All but one pass! Can you guess which one? It turns out this is a problem with my grammar, not the implementation. Next post I will discuss the failing test and what I have to do to fix it.

Saturday, 9 February 2008

More on context free grammars

I started writing a post on the work I've done this week but soon realised that it would be useful to explain grammars a bit more before continuing. After all, it is possible that some of you went to the Wikipedia page for context-free grammars and were (like me) unable to curb the involuntary reflex to close the tab as soon as that stack of ugly math symbols came into view. Anyway, lets get to it. To make a grammar you need the following:

One or more terminal symbols.
One or more non-terminal symbols.
A start symbol (must be non-terminal).
Production rules that relate a non-terminal symbol to a set of symbols.
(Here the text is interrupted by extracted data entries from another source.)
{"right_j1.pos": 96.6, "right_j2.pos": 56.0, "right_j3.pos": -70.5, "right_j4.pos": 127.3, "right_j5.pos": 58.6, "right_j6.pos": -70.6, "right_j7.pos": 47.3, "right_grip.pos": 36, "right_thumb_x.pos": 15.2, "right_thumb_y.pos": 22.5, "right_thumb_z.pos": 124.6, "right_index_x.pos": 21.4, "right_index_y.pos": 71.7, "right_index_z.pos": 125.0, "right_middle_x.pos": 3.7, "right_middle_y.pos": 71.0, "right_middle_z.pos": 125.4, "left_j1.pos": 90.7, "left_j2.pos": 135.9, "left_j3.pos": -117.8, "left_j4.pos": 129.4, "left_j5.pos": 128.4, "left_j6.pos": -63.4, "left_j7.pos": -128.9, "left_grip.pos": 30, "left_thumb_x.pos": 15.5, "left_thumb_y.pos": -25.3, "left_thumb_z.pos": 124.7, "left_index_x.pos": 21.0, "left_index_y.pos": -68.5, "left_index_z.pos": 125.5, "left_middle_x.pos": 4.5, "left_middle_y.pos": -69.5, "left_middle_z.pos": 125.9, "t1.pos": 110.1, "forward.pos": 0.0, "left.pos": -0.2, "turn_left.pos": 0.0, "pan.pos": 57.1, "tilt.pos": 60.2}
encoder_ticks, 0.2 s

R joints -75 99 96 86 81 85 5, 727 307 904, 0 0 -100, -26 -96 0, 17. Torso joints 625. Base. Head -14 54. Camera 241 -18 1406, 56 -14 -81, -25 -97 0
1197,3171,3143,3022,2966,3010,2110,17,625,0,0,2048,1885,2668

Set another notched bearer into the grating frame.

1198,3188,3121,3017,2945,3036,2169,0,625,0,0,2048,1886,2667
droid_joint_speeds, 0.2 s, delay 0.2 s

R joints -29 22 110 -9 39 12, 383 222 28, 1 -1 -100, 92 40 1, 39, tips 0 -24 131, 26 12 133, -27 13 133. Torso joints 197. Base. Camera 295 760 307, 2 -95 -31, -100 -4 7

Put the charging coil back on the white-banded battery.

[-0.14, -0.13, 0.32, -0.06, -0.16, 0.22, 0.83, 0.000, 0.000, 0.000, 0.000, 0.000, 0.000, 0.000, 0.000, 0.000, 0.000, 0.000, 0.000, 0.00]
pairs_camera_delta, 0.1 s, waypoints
Terminal symbols are the output of the grammar and are usually written in lower case. Non-terminal symbols are temporary - they cannot appear in a generated string and are designed solely for consumption via production rules. They are usually written using upper case. Ok, so lets define a grammar: Terminal(s): a, b Non-terminal(s): S Start symbol: S The only thing left is the production rule(s):

S => aS | b

This rule says that the non-terminal S can be replaced with either aS or b. Given this fact, it should be apparent that this grammar produces strings that consist of zero or more a's and end with a b. Just to be clear, let me show you the 4 smallest strings that it can produce:

b ab aab aaab

And now some strings that this grammar cannot produce:

a ba baab abaab

So now that we have that clear, the question is how would you write a program that would return true for the top 4 and false for the bottom 4. Ok thats not the question - its trivial. But given an arbitrary set of production rules... now thats much more tricky. In my previous post I proposed a grammar for my calculator and discussed some valid and invalid strings. From what I've read so far, it looks like that getting an implementation that will return true for the valid strings and false for the invalid ones will actually take me 90% of the way to having an implementation for building a parse tree based on the grammar.